All of this to say, yes, figuring out how to bypass IT is an important function in a lot of corporate environments.

And back to Excel: the traders used it for all of their calculations and simulations. We tried to work with them by giving them tools that plugged into Excel so they could leverage it along with what they were already doing.

steve1977|2 years ago

Was also working in trading floor support (as IT) in the early 2000s. We actually even had proper Excel add-ins (programmed in C++) that provided special functions and also connected to backend systems as far as I remember.

sancarn|2 years ago

> We tried to work with them by giving them tools that plugged into Excel

This is probably one of the best ideas out there. If companies built a bunch of Excel Addins to leverage business systems, that would be revolutionary for many businesses.

dmurray|2 years ago

There's a sentence in the article which says that this is an explicit policy decision of the company.

> It is supposedly “Against the technology strategic vision of the company” to allow “end-users” access to high level programming languages.

TeMPOraL|2 years ago

At this point it's not even explicit - it's an implicit decision of most companies, and even OSS projects, because it became part of the "common wisdom" of computing, part of the zeitgeist.

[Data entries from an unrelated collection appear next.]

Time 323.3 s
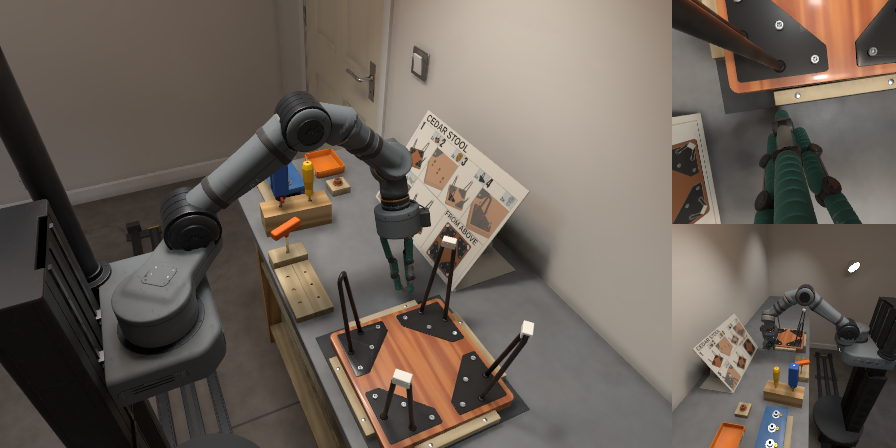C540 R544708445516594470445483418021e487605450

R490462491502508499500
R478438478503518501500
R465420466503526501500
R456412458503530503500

This is where the idea of "a computer as a bicycle for the mind" died.

jampekka|2 years ago

A physical world analogue wouldn't be far from a renovation company declaring "flathead screwdrivers are against technology strategic vision of the company" and their use is therefore strictly banned. Construction workers would of course use letter openers and butter knives to turn the flathead screws they inevitably encounter in their work, and that would be just fine.

layer8|2 years ago

It’s weird to me though that VBA apparently doesn’t count as “high level”.

kstenerud|2 years ago

And rightly so.

Imagine for a moment that someone in accounting built a system in lisp to automate part of his job. As time goes on, he takes on more responsibility, which he writes more lisp for.

One day, he gets hit by a bus.

The lisp program he wrote is now an integral part of the running of the accounting department simply by accumulation and momentum, with tons of business logic baked in. Where do you look to find a replacement?

With VBA, there's a much higher chance of an accountant being familiar with the language, and a much smaller surface area for what they can do.

execveat|2 years ago

At this point you should just leave this dumpster fire of an organization and find a more reasonable place to work. I can't relate to the people who keep inventing atrocious workarounds ignoring the problem that they work in a hostile work environment.

I work in security and can't relate to banning Python & replacing it with Microsoft crap either.

tinus_hn|2 years ago

So the answer is:

Because it is the only programming language Corporate can’t choose not to install.

The wonders of ‘Enterprise’, it amazes me when people bring it up as if it’s any kind of advantage or excuse.

MichaelZuo|2 years ago

Huh? The parent clearly points out that it's much less effort and hassle to get an 80% solution.

Who wouldn't want to spend a tiny fraction of the effort to get 80% of the outcome?

TimTheTinker|2 years ago

Someone needs to build a wasm interpreter in VBA.

Then we can write programs in Go/Rust/etc and run them in office or wherever.

VBA is to corporate environments what JavaScript is to the web.

sancarn|2 years ago

Honestly, this is something I've been wanting to do for a while... Last I looked though, I couldn't find many good resources on how WASI (or the byte code) worked... And VBA being single threaded might make things difficult too...

I have already built my own code interpreter in VBA to make Lambda syntax possible: https://github.com/sancarn/stdVBA/blob/master/src/stdLambda.... so I know it's definitely possible, just haven't figured out WASM yet...

4star3star|2 years ago

VBA can call executables, but I can see some places locking things down such that that would not fly.